But the wisdom that is from above is first pure, then peaceable, gentle, willing to yield, full of mercy and good fruits, without partiality and without hypocrisy. Now the fruit of righteousness is sown in peace by those who make peace.
There is a story my Dad tells of his growing up years, one that always causes me to chuckle. Apparently one day his grandmother decided to decorate the kitchen table with a centerpiece consisting of a bowl of fruit. After resisting the temptation to sink his teeth into the succulent-looking fruit for some time, my Dad finally could resist no longer. Looking both ways to insure that his grandmother was not looking, he stretched out his hand, snatched an apple, and took a big bite.
Or tried to. Rather than juicy goodness, his teeth encountered the bland taste of wax. He had been the victim of fake fruit.

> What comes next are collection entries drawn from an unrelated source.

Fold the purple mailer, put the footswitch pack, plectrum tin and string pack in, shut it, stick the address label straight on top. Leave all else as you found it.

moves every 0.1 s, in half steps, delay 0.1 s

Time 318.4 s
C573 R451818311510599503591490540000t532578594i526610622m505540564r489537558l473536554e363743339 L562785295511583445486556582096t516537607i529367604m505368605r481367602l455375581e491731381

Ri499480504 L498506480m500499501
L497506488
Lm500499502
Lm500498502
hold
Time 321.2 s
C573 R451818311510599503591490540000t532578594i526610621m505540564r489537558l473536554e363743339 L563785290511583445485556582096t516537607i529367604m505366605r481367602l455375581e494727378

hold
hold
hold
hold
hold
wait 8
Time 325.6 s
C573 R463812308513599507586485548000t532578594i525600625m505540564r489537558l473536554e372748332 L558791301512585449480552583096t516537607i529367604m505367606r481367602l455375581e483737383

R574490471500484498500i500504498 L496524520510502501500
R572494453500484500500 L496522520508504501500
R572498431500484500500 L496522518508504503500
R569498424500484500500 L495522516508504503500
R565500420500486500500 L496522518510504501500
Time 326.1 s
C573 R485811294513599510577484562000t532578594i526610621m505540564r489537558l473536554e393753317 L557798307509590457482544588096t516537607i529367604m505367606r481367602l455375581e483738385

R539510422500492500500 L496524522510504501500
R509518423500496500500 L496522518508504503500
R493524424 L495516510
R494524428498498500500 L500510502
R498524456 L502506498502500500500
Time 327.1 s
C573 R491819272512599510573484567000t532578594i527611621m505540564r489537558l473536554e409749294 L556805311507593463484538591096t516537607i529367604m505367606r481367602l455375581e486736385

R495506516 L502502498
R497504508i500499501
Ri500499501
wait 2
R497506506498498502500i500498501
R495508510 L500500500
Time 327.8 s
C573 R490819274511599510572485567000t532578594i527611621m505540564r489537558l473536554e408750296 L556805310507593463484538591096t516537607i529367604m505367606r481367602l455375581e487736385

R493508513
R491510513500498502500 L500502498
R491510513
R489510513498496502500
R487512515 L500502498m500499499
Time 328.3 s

“Fruit” is the topic of today’s text – specifically the genuine fruit of true wisdom. In previous verses James has left little doubt as to what these fruits are not. Knowledge, even Bible knowledge, without an accompanying change of life, is a false wisdom, one that does not come from above. It’s fake fruit.
Before we get dig into the details, let’s take a look at that phrase “from above”. The two words translate one Greek word (ἄνωθεν, for the Greek nerds among you), and James has used it three times. In James 1:17 we learn about good and perfect gifts, which are “from above”. Two studies ago James told us that certain types of wisdom are definitely not from above. And now he wants to show us what wisdom that is from above looks like.
I find in James’s repeated use of this word significant. He wants us to remember that that which is truly valuable, that which is real and truthful, are gifts from the Father. They come from Him, not from somewhere within us.
Now, on to the description of true, heavenly wisdom. Let’s take a look.
Pure – Notice the special priority given to this one. Wisdom from above is first pure. There can be no heavenly wisdom apart from holy living. You can have Bible knowledge, you can have street smarts, you can have people skills, but you cannot have the wisdom from above without it affecting your life and your habits.
Peaceable, Gentle, Willing to Yield – These three concepts are very close to each other. In fact, there is some indication that James is connecting them in a somewhat poetic form, as each of these words begins with the same letter in Greek (εἰρηνική, ἐπιεικής, εὐπειθής). Our pugnacious, “fighting fundy” instinct – useful, essential even, in combating false doctrine and defending the flock from wolves – should be tempered by these descriptors.
Mercy and Good Fruits – These two concepts are also coupled in the text, using the descriptor full of. Mercy and good fruits are not just to be present in our lives, but abounding, overflowing. Why? When a Christian demonstrates mercy, it is because he has a notion of the infinite mercy that has been extended to him by God. The better grasp he has on this concept, the more mercy he is apt to show to others. Good fruits are the outworking of the Holy Spirit in our lives. The more Spirit-controlled the Christian, the more fruits will be evident.
Without Partiality and Without Hypocrisy – Here we have two more concepts that James couples together. In English we can see that they both are negative qualities – that is, they are “without” something. In Greek they both begin with the same negative prefix (ἀδιάκριτος, ἀνυπόκριτος). Partiality is something that James is very concerned about in the local church (we’ve talked about it here, here, and here). Playing favorites, currying favor, political scheming – all signs of a lack of true wisdom. And by mentioning hypocrisy, James has brought us full-circle back to pure. One cannot claim to be wise whose life does not match the truth he proclaims.
I debated whether or not to include verse 18 in this devotional, or save it for the next. The use of “fruit” would seem to connect it to the previous verse. Yet the subject matter (peace) would seem to link it to the next. I finally decided to do both, as James appears to be making a seamless segue, as he so often does, from one subject to the next, using his concluding subject line for one subject as his opening line for the next.
So for this subject – that of godly, heavenly wisdom vs. its counterfeit, James leaves us with this exhortation – wisdom cannot be separated from her fruits.